2. Response to Legal Process. In the event Recipient (or anyone to whom it transmits the Information, whether or not in compliance with this Agreement) is requested, pursuant to subpoena or other legal process, to disclose any of the Information, Recipient shall provide Disclosing Party with immediate notice so that Disclosing Party may seek a protective Order or other appropriate remedy and/or waive compliance with the provisions of this Agreement. In the event that such protective order or other remedy is not obtained, or Disclosing Party waives compliance with the provisions of this Agreement, Recipient (or such other person), shall furnish only that portion of the Information which is legally required and shall exercise its best efforts to obtain a protective order or other assurance satisfactory in form and substance to Disclosing Party that confidential treatment will be accorded in the Information in accordance with this Agreement.

3. Disclaimer of Accuracy of Information. Although the Disclosing Party has endeavored to include in the Information such information known to it which it believes to be relevant for the purpose of the Evaluation, the Recipient understands that neither the Disclosing Party nor any of its representatives or advisors has made or herein makes any representation or warranty as to the accuracy or completeness of the Information.

4. Remedies. The parties agree that the disclosure of the Information by Recipient in violation of this Agreement may cause irreparable harm, the amount of which would be impossible to ascertain, and that there is no adequate remedy at law for any breach by Recipient of this Agreement. Therefore, in addition to any other rights and remedies it may have, Disclosing Party shall have available the right to obtain an injunction from a court of competent jurisdiction restraining such breach or threatened breach and to specific performance of any provision of this Agreement. Recipient further agrees that no bond or other security shall be required in obtaining such equitable relief

and consents to the issuance of such injunction and to the ordering of specific performance.

5. Assignment. Recipient shall not have the right to assign its rights under this Agreement, expressly or by operation of law. This Agreement shall be binding upon and inure to the benefit of the permitted successors and assigns of the parties hereto.

6. Governing Law. This Agreement shall be governed by and construed in accordance with the laws of the State of New York, and jurisdiction shall lie exclusively in Rensselaer County, New York.

7. Severability. The invalidity or unenforceability of any provision hereof shall in no way affect the validity or enforceability of the remainder of the Agreement or any other provision thereof.

8. Modification; Waiver. No oral modifications shall be effective and no delay or failure on the part of either party to insist on compliance with any provision hereof shall constitute a waiver of such party’s right to enforce such provision.

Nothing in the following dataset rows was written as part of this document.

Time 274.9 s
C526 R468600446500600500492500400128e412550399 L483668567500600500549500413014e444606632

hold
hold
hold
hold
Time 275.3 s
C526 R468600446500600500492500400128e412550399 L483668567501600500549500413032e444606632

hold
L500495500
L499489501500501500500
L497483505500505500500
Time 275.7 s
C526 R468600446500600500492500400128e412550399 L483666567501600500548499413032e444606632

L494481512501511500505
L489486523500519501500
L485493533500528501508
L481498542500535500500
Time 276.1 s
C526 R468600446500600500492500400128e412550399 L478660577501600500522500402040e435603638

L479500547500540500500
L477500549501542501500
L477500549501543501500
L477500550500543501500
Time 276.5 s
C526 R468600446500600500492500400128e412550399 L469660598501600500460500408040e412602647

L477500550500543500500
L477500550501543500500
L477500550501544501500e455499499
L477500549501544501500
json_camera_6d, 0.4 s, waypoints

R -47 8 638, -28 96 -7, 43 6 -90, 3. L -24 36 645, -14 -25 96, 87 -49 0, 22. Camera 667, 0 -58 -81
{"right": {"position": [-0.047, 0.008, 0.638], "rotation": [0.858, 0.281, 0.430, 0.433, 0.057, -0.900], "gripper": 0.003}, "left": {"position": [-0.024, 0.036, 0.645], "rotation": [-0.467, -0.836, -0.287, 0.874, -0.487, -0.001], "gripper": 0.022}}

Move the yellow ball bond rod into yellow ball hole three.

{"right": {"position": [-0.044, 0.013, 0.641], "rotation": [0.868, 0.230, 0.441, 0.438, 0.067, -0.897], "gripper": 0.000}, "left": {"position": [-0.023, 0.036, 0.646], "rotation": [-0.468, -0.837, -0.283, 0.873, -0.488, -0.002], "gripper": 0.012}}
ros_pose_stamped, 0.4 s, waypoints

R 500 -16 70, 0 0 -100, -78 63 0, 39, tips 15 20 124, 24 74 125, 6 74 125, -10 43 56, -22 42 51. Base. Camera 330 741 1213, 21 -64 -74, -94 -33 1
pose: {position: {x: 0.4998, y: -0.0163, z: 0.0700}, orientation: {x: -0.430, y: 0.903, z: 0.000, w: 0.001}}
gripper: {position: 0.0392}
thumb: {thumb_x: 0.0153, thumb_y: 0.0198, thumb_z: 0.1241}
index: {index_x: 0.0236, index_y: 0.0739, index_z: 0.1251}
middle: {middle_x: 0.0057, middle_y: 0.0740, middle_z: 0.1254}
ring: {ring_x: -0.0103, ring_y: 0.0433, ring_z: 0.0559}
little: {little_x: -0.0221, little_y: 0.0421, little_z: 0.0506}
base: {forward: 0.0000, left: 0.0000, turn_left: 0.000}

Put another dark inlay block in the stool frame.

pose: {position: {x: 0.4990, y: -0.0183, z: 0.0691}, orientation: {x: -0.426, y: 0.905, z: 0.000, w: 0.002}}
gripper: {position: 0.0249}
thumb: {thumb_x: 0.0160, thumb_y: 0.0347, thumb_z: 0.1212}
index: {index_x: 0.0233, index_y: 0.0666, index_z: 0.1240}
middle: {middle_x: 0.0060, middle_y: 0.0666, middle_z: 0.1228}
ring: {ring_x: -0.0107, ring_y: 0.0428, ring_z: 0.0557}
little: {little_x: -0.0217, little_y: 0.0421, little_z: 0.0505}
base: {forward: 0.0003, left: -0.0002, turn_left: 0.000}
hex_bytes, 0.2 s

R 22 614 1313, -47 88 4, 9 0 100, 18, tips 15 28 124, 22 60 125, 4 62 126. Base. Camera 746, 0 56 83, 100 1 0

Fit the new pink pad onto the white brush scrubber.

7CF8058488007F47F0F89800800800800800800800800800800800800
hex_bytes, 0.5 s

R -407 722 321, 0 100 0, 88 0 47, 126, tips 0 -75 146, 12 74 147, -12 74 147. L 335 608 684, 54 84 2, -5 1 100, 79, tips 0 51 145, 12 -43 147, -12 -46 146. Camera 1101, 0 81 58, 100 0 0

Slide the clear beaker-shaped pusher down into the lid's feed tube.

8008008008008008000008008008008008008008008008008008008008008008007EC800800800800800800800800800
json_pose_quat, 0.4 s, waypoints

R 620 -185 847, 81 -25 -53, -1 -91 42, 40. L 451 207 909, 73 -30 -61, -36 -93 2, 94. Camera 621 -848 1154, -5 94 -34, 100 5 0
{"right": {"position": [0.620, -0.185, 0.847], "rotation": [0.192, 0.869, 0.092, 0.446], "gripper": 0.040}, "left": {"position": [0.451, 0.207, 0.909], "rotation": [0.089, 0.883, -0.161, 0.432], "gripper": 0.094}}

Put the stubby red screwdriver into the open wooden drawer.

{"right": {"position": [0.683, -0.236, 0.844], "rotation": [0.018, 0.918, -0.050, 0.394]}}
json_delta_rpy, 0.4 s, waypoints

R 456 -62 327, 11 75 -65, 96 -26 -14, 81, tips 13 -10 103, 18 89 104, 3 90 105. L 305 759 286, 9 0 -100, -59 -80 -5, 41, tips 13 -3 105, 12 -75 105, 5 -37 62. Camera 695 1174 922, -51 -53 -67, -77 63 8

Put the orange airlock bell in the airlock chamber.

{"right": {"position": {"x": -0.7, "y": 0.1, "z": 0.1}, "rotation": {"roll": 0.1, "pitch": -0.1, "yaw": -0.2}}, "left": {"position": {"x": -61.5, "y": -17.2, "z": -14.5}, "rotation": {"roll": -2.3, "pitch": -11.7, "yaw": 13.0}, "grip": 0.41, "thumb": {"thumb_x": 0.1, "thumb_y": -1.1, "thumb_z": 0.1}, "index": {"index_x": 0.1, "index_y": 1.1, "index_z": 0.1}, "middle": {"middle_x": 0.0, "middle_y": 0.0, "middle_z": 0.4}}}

9. Integration. This Agreement may be executed in two or more counterparts each of which shall be deemed an original, but all of such taken together shall constitute only one Agreement, superseding all prior understandings, oral or written; and it is expressly understood that this Agreement does not obligate either party to enter into any other or further agreements.

IN WITNESS WHEREOF, the parties have executed this agreement as of the date first above written.